Mean number of M. sorghi across all plots were summarized weekly. When the aphid population across the entire trial reached 50 aphids per bottom leaf, a rescue insecticide treatment was initiated in two plots planted with resistant cultivar and two plots planted with susceptible cultivar. Those plots received a one-time application of flupyradifurone (Sivanto Prime, Bayer CropScience, Rhein, Germany) at 0.36 L/ha, administered using a self-propelled sprayer equipped with hollow cone nozzles (model TXVS-8, TeeJet Technologies, Spraying Systems Co., Glendale Heights, IL). Applications were delivered in a spray volume of 93.5 L/ha.

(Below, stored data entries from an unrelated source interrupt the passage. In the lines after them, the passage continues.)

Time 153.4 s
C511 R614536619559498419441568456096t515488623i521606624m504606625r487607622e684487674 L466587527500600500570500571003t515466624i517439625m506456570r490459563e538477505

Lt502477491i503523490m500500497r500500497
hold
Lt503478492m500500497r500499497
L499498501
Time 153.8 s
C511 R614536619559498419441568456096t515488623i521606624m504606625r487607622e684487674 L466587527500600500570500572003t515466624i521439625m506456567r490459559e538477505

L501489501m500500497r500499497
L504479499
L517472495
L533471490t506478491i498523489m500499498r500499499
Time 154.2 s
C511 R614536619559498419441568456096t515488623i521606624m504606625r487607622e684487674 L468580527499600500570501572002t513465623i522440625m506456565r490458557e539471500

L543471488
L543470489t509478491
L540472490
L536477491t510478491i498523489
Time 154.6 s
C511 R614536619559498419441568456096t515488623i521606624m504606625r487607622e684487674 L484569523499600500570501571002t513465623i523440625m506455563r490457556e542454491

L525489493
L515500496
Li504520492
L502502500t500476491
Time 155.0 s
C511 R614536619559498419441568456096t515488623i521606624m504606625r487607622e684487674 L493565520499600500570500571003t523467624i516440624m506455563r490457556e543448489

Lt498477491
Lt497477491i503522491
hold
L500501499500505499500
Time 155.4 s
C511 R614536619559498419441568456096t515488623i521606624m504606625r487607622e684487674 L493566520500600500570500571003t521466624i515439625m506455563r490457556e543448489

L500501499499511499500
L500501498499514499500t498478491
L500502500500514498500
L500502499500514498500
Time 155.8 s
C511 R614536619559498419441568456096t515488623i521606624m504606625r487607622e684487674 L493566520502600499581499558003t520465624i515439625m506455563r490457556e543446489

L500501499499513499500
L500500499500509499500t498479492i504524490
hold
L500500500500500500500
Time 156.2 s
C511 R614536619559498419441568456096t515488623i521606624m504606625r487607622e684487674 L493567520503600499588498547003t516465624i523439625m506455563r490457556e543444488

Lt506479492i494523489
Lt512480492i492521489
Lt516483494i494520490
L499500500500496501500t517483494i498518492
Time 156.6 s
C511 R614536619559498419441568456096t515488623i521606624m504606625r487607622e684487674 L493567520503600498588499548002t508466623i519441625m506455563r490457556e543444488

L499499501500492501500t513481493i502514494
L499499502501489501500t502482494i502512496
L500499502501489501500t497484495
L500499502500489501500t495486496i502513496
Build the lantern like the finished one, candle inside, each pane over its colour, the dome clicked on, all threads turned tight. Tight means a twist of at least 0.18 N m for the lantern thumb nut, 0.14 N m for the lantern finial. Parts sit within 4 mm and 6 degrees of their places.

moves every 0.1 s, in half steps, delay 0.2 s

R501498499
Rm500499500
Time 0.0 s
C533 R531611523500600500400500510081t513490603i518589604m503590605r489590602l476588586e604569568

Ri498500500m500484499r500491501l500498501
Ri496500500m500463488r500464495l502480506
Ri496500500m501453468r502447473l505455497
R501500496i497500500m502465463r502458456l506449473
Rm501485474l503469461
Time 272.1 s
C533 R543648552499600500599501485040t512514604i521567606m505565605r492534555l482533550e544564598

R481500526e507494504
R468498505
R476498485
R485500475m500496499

Insect sampling and plant health assessment

Melanaphis sorghi abundance and plant condition were assessed weekly. Weekly assessments started 4 weeks after planting and continued until the grain reached the hard dough stage in mid-August of 2018 at all locations for up to 8 weeks. Melanaphis sorghi (regardless of age) and natural enemies were sampled from a single lower and upper leaf from six randomly selected plants per plot. To avoid edge effects, plants were sampled from the center two rows. All nymphs, alate, and apterous adult aphids were aggregated into a single count per leaf. Exact aphid numbers were counted when the density was below 50, and when densities were above 50, the number of aphids were estimated. We recorded the presence and number of beneficial insects spanning 11 taxa that are known predators of M. sorghi (Singh et al., 2004; Bowling et al., 2016; Lytle and Huseth, 2021). We identified parasitoid wasps [Lysiphlebus testaceipes (Cresson; Hymenoptera: Braconidae) and Aphelinus sp. (Hymenoptera: Aphelinidae)] by characterizing aphid mummies.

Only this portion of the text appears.